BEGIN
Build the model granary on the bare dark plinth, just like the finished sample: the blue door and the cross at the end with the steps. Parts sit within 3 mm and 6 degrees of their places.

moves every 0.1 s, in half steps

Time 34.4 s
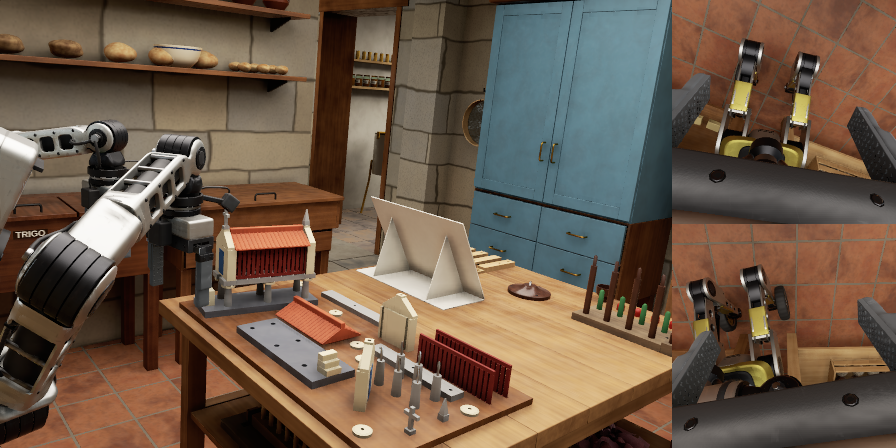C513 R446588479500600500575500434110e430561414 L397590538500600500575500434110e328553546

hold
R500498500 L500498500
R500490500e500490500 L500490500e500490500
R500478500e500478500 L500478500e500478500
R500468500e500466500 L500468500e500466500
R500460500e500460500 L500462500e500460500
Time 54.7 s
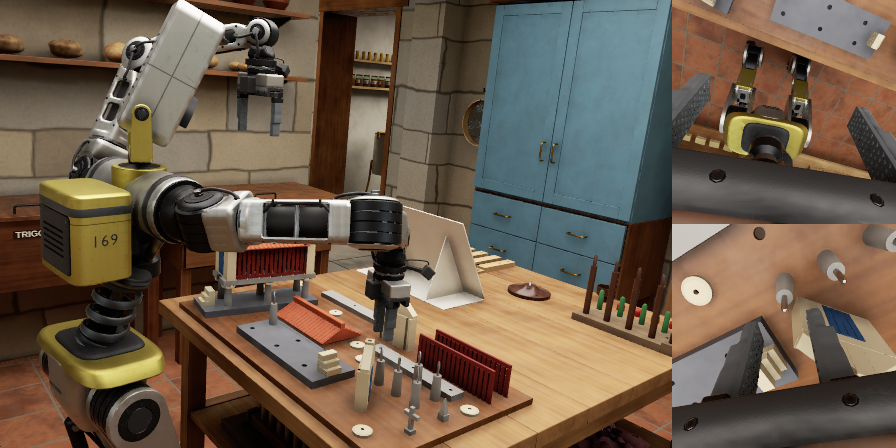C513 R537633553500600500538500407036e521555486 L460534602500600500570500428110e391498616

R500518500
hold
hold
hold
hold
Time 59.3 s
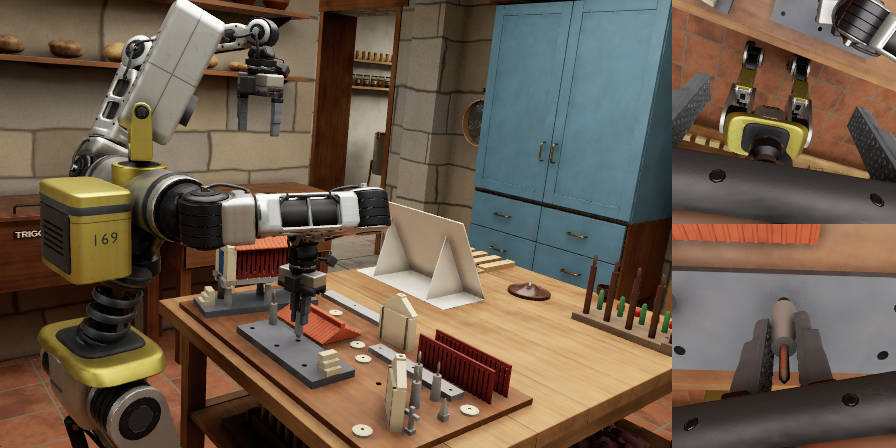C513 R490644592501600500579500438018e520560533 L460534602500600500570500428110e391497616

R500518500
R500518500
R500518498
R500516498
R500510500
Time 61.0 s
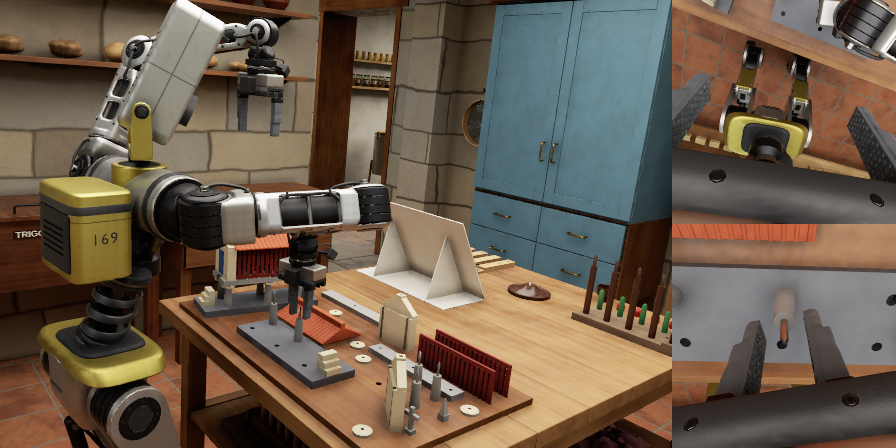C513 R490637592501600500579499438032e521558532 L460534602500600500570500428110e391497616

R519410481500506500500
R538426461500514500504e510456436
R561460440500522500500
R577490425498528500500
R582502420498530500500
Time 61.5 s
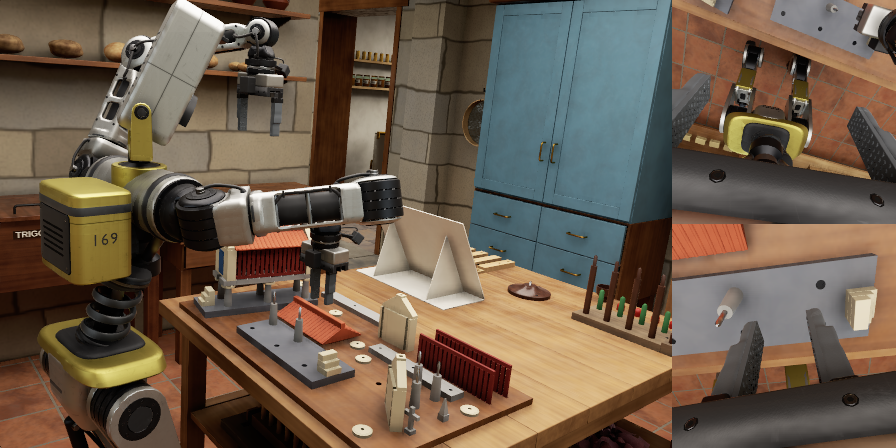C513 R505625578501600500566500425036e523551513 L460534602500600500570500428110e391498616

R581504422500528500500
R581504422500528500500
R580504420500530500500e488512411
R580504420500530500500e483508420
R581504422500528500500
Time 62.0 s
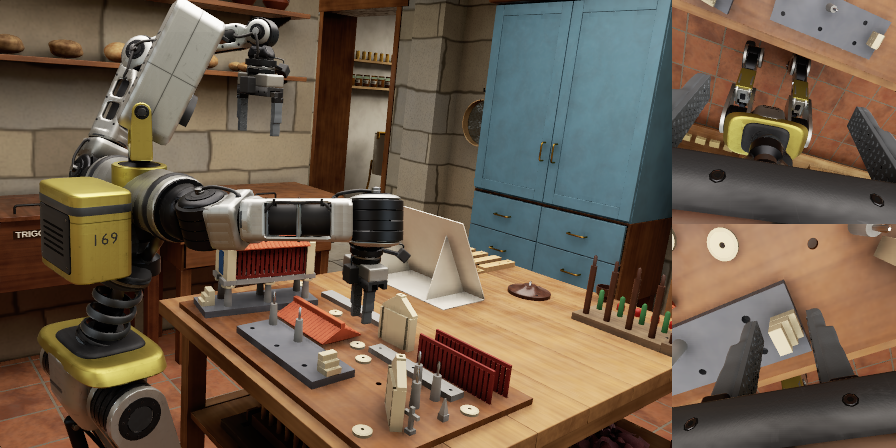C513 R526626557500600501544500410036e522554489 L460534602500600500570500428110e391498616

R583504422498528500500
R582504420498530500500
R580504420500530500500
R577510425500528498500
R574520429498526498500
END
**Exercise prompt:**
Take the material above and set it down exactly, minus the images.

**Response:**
Build the model granary on the bare dark plinth, just like the finished sample: the blue door and the cross at the end with the steps. Parts sit within 3 mm and 6 degrees of their places.

moves every 0.1 s, in half steps

Time 34.4 s
C513 R446588479500600500575500434110e430561414 L397590538500600500575500434110e328553546

hold
R500498500 L500498500
R500490500e500490500 L500490500e500490500
R500478500e500478500 L500478500e500478500
R500468500e500466500 L500468500e500466500
R500460500e500460500 L500462500e500460500
Time 54.7 s
C513 R537633553500600500538500407036e521555486 L460534602500600500570500428110e391498616

R500518500
hold
hold
hold
hold
Time 59.3 s
C513 R490644592501600500579500438018e520560533 L460534602500600500570500428110e391497616

R500518500
R500518500
R500518498
R500516498
R500510500
Time 61.0 s
C513 R490637592501600500579499438032e521558532 L460534602500600500570500428110e391497616

R519410481500506500500
R538426461500514500504e510456436
R561460440500522500500
R577490425498528500500
R582502420498530500500
Time 61.5 s
C513 R505625578501600500566500425036e523551513 L460534602500600500570500428110e391498616

R581504422500528500500
R581504422500528500500
R580504420500530500500e488512411
R580504420500530500500e483508420
R581504422500528500500
Time 62.0 s
C513 R526626557500600501544500410036e522554489 L460534602500600500570500428110e391498616

R583504422498528500500
R582504420498530500500
R580504420500530500500
R577510425500528498500
R574520429498526498500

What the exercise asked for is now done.